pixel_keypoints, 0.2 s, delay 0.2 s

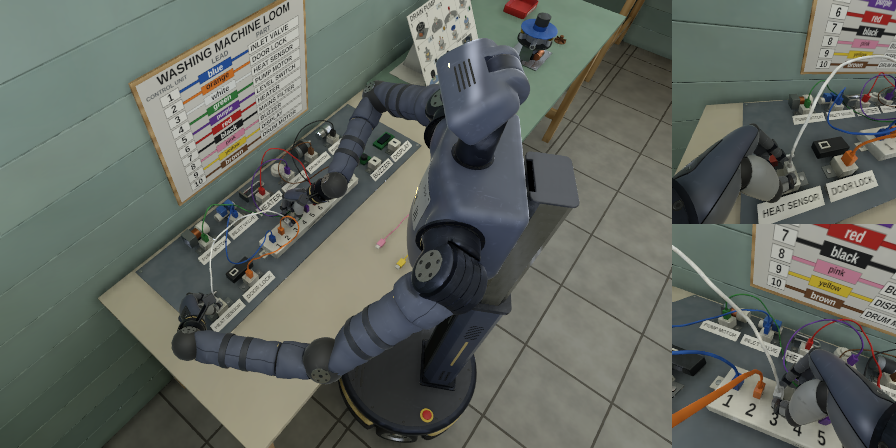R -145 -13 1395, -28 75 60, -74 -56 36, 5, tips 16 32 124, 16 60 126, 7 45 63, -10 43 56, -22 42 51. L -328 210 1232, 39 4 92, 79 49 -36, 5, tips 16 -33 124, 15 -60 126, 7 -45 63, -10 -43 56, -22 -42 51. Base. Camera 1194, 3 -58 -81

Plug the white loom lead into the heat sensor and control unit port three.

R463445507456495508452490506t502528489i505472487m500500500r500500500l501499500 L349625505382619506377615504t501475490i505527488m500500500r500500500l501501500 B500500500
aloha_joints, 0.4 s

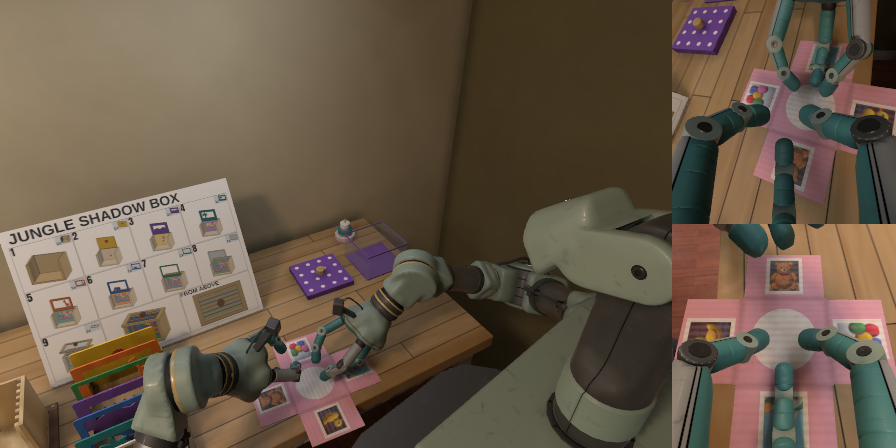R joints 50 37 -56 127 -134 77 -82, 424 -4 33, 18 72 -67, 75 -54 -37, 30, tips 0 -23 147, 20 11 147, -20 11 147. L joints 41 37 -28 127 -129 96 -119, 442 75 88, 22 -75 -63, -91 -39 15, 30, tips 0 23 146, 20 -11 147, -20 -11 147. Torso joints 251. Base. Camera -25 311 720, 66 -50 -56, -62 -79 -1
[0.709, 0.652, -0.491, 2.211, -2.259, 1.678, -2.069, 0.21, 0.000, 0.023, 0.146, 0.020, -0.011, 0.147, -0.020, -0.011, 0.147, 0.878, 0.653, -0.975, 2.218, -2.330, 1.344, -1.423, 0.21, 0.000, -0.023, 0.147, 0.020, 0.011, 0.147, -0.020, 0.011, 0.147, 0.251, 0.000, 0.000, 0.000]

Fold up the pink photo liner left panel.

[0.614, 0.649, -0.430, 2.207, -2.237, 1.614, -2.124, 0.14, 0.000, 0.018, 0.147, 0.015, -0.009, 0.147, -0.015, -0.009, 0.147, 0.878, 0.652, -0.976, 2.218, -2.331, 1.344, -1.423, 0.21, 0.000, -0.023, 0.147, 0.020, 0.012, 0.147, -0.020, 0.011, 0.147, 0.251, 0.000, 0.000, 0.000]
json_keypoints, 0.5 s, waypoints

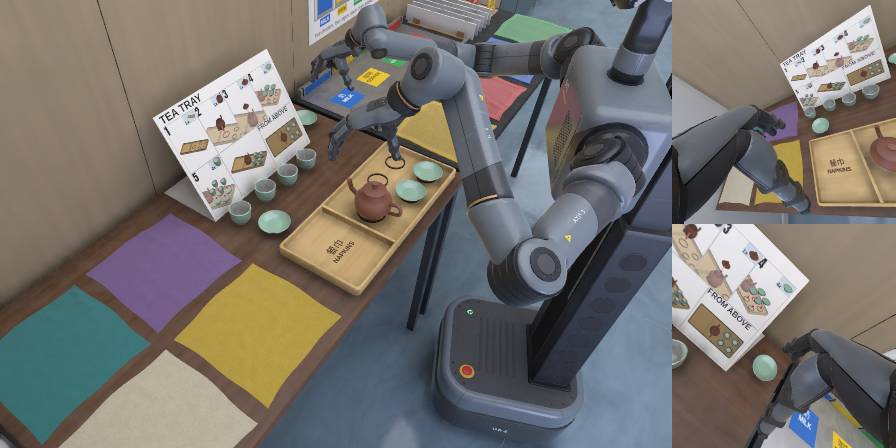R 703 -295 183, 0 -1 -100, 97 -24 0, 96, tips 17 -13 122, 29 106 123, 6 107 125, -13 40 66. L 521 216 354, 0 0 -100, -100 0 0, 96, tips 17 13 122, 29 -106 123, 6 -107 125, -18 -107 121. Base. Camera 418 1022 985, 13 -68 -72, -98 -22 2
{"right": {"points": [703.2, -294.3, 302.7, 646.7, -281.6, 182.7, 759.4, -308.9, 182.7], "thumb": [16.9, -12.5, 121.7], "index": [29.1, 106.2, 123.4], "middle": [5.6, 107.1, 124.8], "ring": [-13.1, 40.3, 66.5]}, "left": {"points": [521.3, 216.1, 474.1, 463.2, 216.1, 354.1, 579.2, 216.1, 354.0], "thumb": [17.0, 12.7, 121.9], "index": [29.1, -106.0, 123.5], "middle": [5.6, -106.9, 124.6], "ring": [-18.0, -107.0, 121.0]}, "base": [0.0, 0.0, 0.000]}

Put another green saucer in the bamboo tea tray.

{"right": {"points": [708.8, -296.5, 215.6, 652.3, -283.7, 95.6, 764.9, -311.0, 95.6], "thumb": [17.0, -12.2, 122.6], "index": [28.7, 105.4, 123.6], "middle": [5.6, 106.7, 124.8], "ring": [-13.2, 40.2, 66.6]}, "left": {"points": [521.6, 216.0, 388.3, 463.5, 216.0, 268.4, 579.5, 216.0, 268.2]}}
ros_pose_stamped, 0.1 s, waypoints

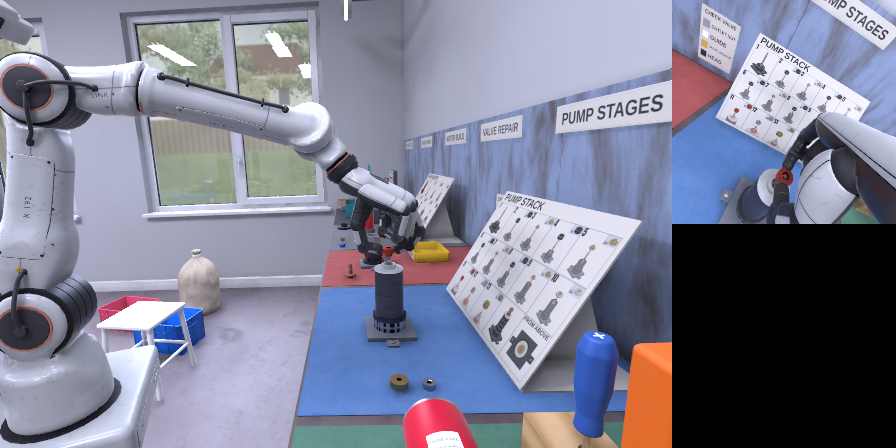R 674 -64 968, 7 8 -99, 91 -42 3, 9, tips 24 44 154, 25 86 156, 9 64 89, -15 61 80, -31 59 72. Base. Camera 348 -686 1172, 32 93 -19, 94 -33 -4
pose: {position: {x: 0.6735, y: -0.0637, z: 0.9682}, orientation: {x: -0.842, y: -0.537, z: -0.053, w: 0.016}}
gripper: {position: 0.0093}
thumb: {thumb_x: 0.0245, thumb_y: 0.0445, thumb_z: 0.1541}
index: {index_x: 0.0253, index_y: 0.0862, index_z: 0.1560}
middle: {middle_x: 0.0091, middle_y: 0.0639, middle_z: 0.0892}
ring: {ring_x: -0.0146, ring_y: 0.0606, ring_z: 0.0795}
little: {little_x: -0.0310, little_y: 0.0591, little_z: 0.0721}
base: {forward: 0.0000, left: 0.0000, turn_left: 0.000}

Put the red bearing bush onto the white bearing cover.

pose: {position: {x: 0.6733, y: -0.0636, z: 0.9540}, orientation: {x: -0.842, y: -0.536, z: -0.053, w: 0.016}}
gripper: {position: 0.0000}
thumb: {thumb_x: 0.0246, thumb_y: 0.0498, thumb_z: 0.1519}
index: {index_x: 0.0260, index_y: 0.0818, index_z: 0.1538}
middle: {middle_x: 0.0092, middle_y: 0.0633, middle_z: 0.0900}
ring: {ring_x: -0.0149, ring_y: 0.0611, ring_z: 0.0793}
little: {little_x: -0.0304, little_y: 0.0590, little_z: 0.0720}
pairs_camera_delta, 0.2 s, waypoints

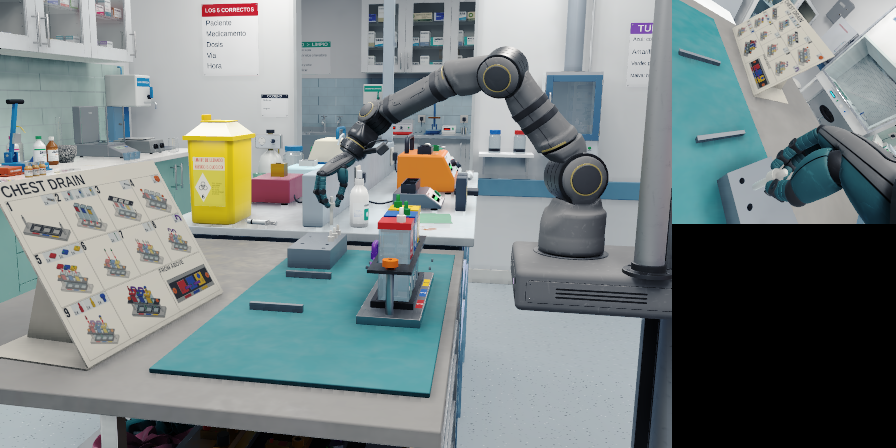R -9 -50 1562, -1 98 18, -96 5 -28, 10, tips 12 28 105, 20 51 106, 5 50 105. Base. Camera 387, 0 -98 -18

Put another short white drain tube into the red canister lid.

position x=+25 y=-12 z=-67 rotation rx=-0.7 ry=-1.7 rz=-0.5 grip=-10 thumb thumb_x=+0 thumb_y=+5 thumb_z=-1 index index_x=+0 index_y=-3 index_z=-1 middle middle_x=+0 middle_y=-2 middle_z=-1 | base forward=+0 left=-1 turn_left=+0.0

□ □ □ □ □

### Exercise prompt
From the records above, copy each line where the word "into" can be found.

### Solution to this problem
Plug the white loom lead into the heat sensor and control unit port three.
Put another short white drain tube into the red canister lid.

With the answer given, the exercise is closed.